Action Agent: Agentic Video Generation Meets Flow-Constrained Diffusion

arXiv cs.RO / 5/5/2026

📰 NewsDeveloper Stack & InfrastructureIdeas & Deep AnalysisModels & Research

Key Points

  • Action Agent proposes a two-stage framework that combines agentic navigation video generation with flow-constrained diffusion to control multi-embodiment robot navigation from language and images.
  • In Stage I, an LLM orchestrates video diffusion model selection, iteratively validates and refines prompts, and builds cross-task memory to generate physically plausible first-person navigation videos, raising success rate from 35% to 86% across 50 tasks.
  • In Stage II, FlowDiT (a Flow-Constrained Diffusion Transformer) converts goal videos plus language instructions into continuous velocity commands via action-space denoising diffusion, using DINOv2 features, learned optical flow for ego-motion, and CLIP embeddings for semantic stopping.
  • The system is pretrained on RECON and fine-tuned on Unitree G1 humanoid data from Isaac Sim, with a single 43M-parameter checkpoint achieving 73.2% simulation navigation success and 64.7% task completion on real unseen indoor environments under open-loop execution while running at 40–47 Hz.
  • Experiments across a humanoid robot, a drone, and a wheeled robot suggest that separating trajectory imagination from execution provides a scalable, embodiment-aware approach for language-guided navigation.

Abstract

We present Action Agent, a two-stage framework that unifies agentic navigation video generation with flow-constrained diffusion control for multi-embodiment robot navigation.
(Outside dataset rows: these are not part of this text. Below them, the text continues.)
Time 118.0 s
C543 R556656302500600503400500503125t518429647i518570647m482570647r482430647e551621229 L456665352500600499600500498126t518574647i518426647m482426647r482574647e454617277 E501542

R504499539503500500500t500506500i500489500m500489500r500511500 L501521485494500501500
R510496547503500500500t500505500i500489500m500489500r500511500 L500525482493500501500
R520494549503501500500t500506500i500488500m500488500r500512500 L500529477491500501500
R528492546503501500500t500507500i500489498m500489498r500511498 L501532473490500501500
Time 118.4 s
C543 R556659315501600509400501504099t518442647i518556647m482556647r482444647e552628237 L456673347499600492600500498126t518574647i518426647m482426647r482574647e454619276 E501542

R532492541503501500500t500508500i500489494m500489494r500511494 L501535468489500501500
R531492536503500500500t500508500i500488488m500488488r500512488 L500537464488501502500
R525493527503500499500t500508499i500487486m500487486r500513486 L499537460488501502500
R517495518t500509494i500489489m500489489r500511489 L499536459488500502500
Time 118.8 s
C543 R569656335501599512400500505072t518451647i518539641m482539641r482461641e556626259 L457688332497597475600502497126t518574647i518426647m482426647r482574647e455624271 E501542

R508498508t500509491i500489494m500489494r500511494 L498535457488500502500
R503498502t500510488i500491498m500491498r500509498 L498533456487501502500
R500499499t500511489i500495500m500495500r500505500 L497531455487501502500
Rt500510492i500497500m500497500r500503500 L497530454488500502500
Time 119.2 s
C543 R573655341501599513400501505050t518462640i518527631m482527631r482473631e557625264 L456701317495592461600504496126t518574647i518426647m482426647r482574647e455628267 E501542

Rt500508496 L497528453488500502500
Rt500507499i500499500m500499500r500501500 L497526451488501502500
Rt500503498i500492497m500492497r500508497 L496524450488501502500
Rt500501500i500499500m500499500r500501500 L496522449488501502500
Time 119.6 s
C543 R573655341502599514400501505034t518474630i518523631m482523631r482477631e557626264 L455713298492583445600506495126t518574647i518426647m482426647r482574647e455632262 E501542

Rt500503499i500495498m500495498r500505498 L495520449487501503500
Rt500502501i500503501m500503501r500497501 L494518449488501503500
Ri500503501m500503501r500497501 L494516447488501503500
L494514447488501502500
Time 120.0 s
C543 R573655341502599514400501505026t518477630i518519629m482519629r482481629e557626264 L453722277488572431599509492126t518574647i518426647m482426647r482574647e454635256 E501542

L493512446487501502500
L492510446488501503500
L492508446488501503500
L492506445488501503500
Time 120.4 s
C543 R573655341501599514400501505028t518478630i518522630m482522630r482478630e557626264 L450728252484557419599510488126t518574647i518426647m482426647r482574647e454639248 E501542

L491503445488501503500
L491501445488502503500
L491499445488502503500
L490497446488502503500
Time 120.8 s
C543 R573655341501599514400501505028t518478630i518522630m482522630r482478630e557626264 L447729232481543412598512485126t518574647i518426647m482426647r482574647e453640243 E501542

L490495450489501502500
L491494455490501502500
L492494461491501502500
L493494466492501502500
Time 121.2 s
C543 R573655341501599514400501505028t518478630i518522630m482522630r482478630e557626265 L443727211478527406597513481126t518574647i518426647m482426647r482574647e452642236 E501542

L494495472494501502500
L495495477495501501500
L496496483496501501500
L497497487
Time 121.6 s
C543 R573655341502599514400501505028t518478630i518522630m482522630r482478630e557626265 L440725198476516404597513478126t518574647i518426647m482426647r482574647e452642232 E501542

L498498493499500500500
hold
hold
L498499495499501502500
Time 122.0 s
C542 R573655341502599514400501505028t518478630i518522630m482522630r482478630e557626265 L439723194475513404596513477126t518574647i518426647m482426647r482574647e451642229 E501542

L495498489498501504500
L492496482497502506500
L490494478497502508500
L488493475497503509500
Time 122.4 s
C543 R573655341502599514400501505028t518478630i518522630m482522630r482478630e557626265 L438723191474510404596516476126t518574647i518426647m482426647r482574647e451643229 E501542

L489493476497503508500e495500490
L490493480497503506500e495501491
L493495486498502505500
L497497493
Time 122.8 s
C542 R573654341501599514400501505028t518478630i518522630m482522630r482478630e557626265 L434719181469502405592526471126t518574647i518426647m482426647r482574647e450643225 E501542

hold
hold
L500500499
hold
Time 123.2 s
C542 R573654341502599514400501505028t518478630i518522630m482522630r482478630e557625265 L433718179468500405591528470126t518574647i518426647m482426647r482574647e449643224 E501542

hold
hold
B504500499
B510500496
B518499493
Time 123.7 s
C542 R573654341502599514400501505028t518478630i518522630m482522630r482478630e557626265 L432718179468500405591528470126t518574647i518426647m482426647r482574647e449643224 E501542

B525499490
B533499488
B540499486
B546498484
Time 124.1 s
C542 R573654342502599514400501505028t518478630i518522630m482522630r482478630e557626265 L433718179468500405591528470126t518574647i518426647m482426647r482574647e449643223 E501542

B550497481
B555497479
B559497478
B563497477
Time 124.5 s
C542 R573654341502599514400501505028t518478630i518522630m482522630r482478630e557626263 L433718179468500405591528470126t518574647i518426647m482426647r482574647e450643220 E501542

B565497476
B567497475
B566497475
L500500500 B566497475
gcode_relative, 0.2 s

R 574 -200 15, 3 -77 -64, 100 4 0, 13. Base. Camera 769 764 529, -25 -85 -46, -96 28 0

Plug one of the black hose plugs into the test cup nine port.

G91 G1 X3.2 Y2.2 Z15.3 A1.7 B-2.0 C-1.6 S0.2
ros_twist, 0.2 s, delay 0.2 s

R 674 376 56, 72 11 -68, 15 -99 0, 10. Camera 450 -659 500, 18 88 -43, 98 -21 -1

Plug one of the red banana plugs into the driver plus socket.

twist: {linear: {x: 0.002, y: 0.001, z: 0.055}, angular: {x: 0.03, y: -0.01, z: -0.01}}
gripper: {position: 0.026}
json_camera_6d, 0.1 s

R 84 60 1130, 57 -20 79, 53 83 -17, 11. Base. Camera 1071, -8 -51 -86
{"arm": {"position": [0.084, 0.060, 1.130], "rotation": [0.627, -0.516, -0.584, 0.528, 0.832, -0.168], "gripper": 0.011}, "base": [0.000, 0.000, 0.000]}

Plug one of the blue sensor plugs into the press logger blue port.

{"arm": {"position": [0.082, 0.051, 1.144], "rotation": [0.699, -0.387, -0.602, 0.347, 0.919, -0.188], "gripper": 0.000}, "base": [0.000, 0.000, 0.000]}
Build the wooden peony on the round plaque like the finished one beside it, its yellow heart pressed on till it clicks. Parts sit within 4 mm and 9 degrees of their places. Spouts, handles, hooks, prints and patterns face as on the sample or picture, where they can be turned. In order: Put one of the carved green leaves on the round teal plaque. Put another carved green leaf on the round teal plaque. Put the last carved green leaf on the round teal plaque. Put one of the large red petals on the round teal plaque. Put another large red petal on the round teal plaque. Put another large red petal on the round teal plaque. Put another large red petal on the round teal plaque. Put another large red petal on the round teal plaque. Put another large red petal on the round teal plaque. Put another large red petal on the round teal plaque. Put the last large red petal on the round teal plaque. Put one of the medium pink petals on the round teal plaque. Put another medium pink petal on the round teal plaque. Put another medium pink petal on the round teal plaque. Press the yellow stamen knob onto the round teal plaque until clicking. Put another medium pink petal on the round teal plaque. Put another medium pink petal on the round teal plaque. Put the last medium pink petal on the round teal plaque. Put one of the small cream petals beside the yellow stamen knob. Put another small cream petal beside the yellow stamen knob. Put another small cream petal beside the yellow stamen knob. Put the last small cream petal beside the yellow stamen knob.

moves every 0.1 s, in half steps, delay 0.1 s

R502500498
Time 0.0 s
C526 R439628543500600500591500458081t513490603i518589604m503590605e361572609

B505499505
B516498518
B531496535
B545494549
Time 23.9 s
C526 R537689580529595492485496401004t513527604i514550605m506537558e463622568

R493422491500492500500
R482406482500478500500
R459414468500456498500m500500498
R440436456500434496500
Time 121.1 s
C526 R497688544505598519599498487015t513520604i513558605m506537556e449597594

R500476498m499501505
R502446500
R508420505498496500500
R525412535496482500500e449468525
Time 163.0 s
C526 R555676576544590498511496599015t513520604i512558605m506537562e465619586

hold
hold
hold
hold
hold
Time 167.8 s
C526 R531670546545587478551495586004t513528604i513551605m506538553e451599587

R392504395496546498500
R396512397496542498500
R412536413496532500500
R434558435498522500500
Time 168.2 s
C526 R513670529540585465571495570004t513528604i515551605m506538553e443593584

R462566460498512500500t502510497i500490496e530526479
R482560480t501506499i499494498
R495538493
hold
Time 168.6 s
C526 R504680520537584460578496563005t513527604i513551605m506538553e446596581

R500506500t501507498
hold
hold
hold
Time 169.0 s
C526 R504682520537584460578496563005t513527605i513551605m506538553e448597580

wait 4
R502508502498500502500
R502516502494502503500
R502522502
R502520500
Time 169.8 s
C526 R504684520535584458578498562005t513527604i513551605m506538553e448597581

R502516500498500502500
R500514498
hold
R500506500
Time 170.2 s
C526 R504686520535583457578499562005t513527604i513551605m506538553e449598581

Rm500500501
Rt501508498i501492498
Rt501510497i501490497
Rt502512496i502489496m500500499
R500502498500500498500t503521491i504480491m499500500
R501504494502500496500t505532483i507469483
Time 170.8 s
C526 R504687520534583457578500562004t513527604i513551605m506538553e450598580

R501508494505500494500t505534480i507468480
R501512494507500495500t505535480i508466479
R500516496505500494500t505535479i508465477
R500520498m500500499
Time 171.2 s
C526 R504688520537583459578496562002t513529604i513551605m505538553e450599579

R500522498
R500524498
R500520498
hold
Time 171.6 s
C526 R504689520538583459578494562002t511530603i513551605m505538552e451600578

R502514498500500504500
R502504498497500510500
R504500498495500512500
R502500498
In Stage I, a large language model (LLM) acts as an orchestration module that selects video diffusion models, refines prompts through iterative validation, and accumulates cross-task memory to synthesize physically plausible first-person navigation videos from language and image inputs. This increases video generation success from 35% (single-shot) to 86% across 50 navigation tasks. In Stage II, we introduce FlowDiT, a Flow-Constrained Diffusion Transformer that converts optimized goal videos and language instructions into continuous velocity commands using action-space denoising diffusion. FlowDiT integrates DINOv2 visual features, learned optical flow for ego-motion representation, and CLIP language embeddings for semantic stopping. We pretrain on the RECON outdoor navigation dataset and fine-tune on 203 Unitree G1 humanoid episodes collected in Isaac Sim to calibrate velocity dynamics. A single 43M-parameter checkpoint achieves 73.2% navigation success in simulation and 64.7% task completion on a real Unitree G1 in unseen indoor environments under open-loop execution, while operating at 40--47 Hz. We evaluate Action Agent across three embodiments: a Unitree G1 humanoid (real hardware), a drone, and a wheeled mobile robot (Isaac Sim), demonstrating that decoupling trajectory imagination from execution yields a scalable and embodiment-aware paradigm for language-guided navigation.